We have not observed significant variations in terms of transaminase levels or creatinine since DOACs started.
During follow-up, 34 (14.9%) B-AEs [3 MBs (1.3%), 30 CRNMBs (13.2%) and 1 minor bleeding (0.4%)] and 9 (3.9%) T-AEs occurred, namely 5 B-AEs per 100 patient-years (0.4 MBs per 100 patient-years) and 1.4 T-AEs per 100 patient-years. Two patients had both a hemorrhagic and thrombotic event.

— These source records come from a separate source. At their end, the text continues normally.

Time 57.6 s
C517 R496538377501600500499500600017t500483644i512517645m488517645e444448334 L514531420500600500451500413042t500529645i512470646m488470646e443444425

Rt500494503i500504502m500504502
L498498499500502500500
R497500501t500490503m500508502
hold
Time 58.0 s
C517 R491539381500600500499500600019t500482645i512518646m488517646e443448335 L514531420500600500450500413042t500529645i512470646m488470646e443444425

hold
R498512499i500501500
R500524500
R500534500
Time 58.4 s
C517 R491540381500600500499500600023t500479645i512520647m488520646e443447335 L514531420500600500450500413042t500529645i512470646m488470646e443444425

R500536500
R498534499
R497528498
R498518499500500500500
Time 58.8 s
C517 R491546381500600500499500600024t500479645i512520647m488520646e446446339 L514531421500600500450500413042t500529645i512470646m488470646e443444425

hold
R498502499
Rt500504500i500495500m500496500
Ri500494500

Three MBs were reported during full-dose therapy. One MB occurred in a patient affected by AF (B-EFS 9.61 months) treated with apixaban and was managed with a permanent switch to low-dose DOAC therapy.[6] A second MB occurred in a VTE patient in therapy with rivaroxaban (B-EFS 0.92 months), who was also permanently switched to low-dose treatment. The third MB was a cerebral hemorrhage, which occurred during full-dose edoxaban therapy (B-EFS 13.02 months); anticoagulation was withheld for 14 days, then the patient was switched to LMWH and, finally, after 4 weeks, to low-dose rivaroxaban. Ten days later, he was diagnosed with a pulmonary embolism (PE), and therapy with fondaparinux 7.5 mg was started; after one year of fondaparinux and complete resolution of PE, the therapy was switched to low-dose apixaban as secondary prophylaxis of VTE.

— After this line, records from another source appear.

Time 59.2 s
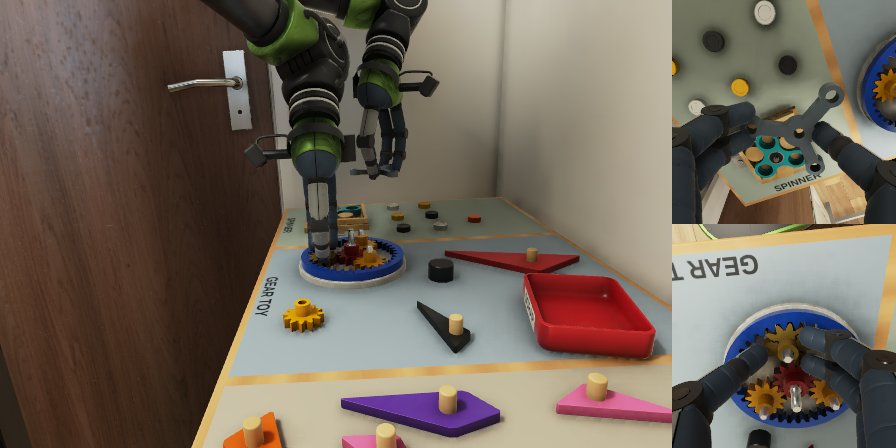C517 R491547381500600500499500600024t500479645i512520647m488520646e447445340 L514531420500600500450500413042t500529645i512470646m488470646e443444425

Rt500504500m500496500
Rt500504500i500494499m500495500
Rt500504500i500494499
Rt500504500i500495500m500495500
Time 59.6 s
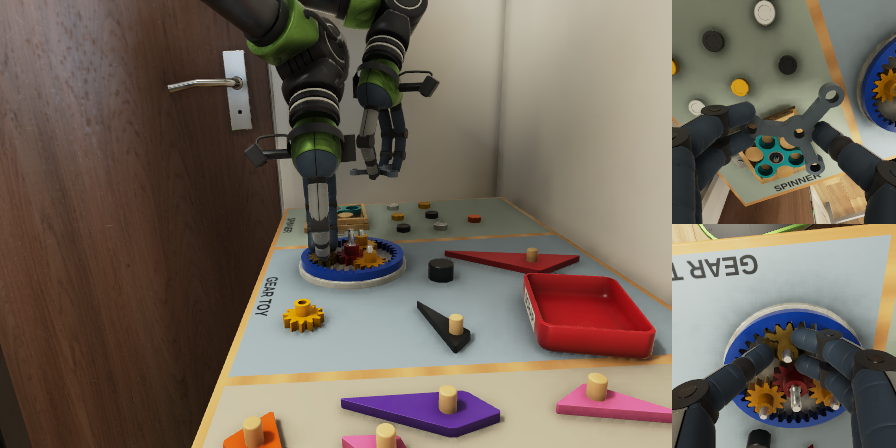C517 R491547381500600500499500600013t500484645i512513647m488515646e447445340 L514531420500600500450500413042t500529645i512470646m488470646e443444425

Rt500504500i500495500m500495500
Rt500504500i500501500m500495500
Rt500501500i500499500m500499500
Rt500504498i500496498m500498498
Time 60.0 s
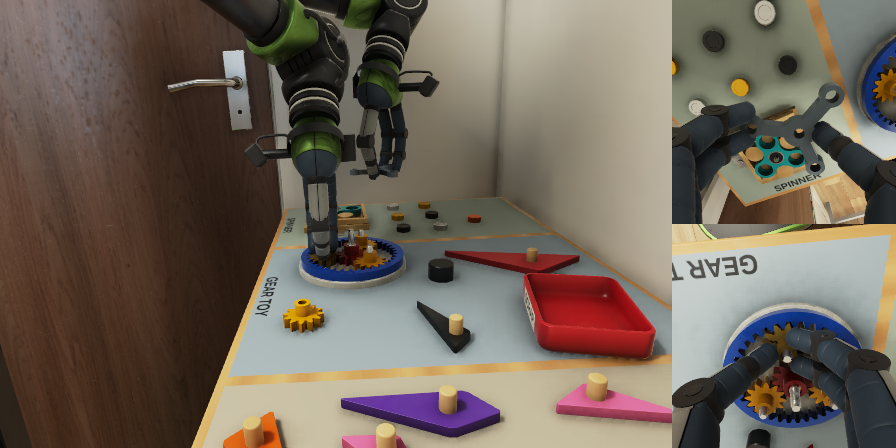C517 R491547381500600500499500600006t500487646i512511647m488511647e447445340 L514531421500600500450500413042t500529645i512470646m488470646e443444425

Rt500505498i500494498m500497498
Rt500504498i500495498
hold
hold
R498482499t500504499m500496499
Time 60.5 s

Among the 30 patients who developed CRNMBs, 2 (0.9%) permanently discontinued DOAC therapy for persistent gastrointestinal bleeding and were switched to LMWH; one of them suffered from chronic inflammatory bowel disease.

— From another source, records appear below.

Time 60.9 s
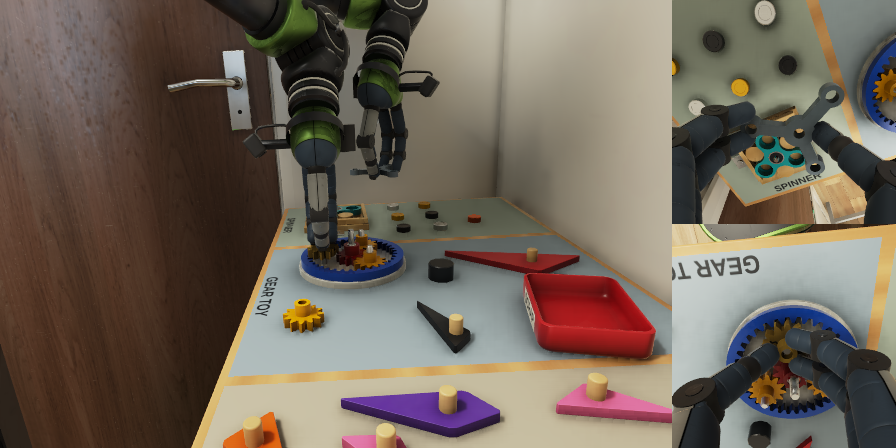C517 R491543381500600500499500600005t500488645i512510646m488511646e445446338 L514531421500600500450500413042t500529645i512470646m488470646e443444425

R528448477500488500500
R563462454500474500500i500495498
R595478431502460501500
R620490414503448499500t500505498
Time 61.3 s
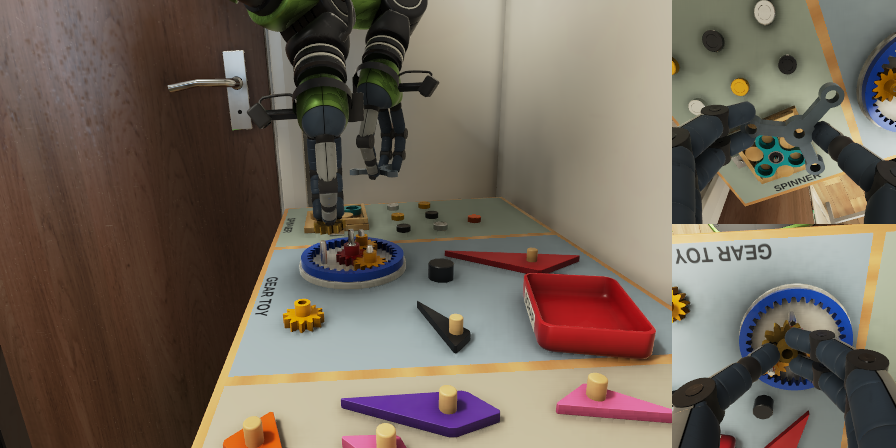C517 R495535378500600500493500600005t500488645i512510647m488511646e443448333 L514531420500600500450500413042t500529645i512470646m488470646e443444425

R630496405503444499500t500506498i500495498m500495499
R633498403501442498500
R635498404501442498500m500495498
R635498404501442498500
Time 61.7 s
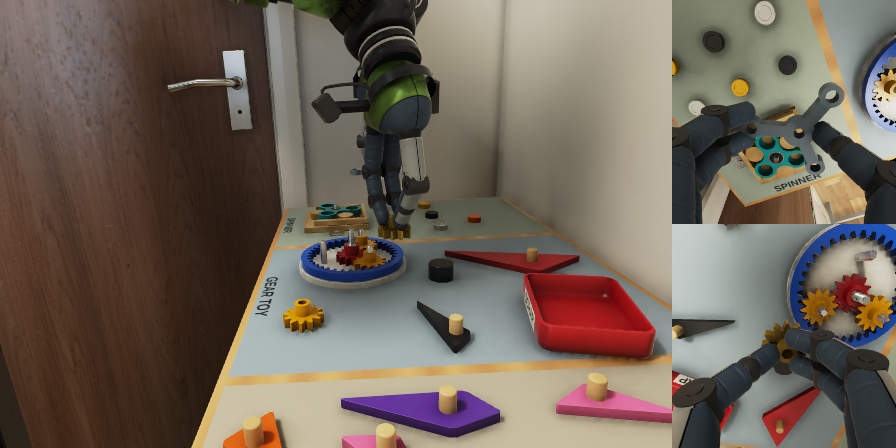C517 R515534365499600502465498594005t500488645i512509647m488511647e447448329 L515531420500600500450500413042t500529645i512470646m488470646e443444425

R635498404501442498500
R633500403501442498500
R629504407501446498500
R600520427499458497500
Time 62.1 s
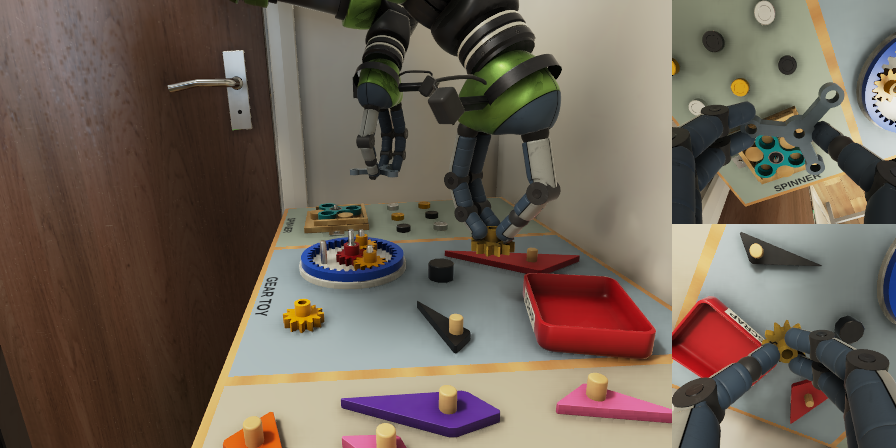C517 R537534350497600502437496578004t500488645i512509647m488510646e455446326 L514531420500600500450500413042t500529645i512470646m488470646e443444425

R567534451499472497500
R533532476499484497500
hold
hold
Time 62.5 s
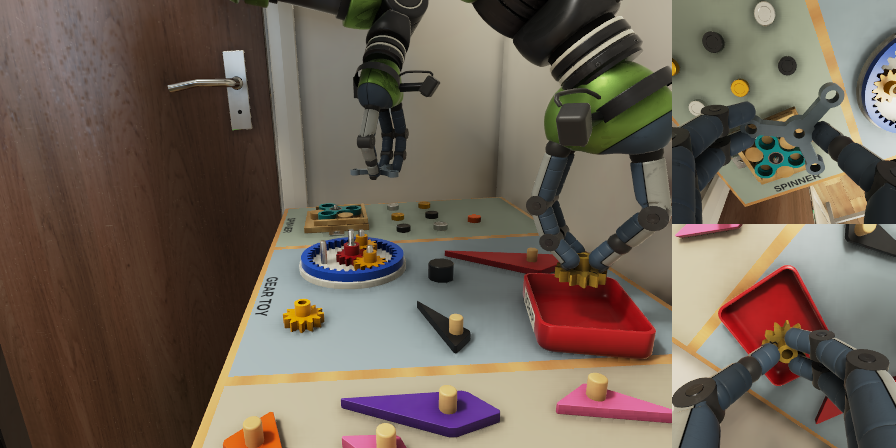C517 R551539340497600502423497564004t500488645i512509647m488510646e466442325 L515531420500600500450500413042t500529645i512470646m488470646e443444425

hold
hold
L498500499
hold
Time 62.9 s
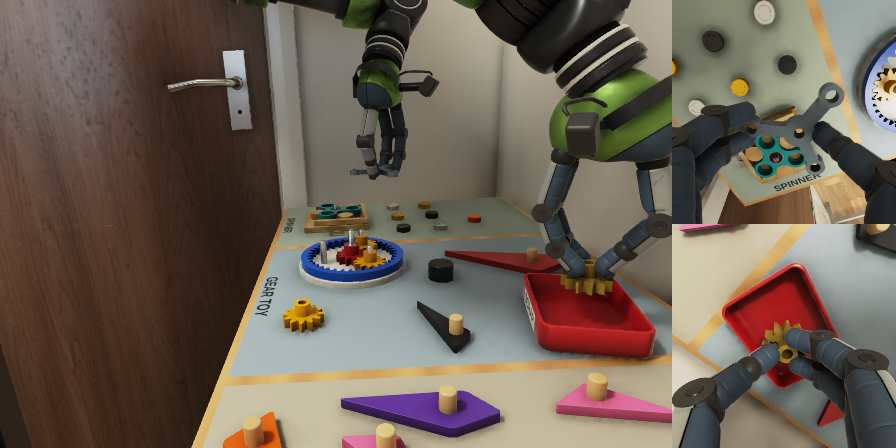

One minor B-AE, a conjunctival hemorrhage, was reported in a patient during low-dose apixaban, and it was managed with a temporary therapy discontinuation for two days.
Regarding T-AEs, eight cases were of deep venous thrombosis (DVT) and one pulmonary embolism (PE). Six cases (2.6%) occurred in patients treated with full-dose DOACs (1 for AF and 5 for a previous VTE event) and 3 cases (1.3%) during secondary antithrombotic prophylaxis with low-dose DOACs. After T-AE diagnosis, the patient with AF was switched from edoxaban 60 mg daily to dabigatran 150 mg twice a day. Among the 5 patients treated with full-dose DOACs for a previous VTE, 2 were switched to acenocoumarol, and 3 were temporarily switched to LMWH 100 UI/kg twice daily. After one month of LMWH, full-dose therapy with a different DOAC was resumed. Among the 3 patients with T-AEs during secondary prophylaxis with low-dose DOACs, 2 were switched to full-dose of the same DOAC, and the other one, in consideration of the previously mentioned cerebral hemorrhage, was permanently switched to fondaparinux.
At chi-square analysis, there was no statistically significative difference between patients treated with DOACs for AF or VTE (p=0.16), neither between patients with different oncohematologic diseases in terms of AEs (p=0.36), B-AEs (p=0.94)or T-AEs (p=0.84).
In our cohort, the rate of VTE recurrences (3.9%) and major bleeding complications (1.3%) were comparable to those of the pivotal clinical trials on the use of DOACs in cancer patients: a VTE recurrence rate of 4.5% was reported in the Select-D trial, in the Hokusay-VTE Cancer trial the rate was 7.9% and in the Caravaggio trial 5.6%. MBs rate was 4% in the Select-D trial, 6.9% in the Hokusay-VTE Cancer trial, and 3.8% in the Caravaggio trial[1-3] (Figure 1).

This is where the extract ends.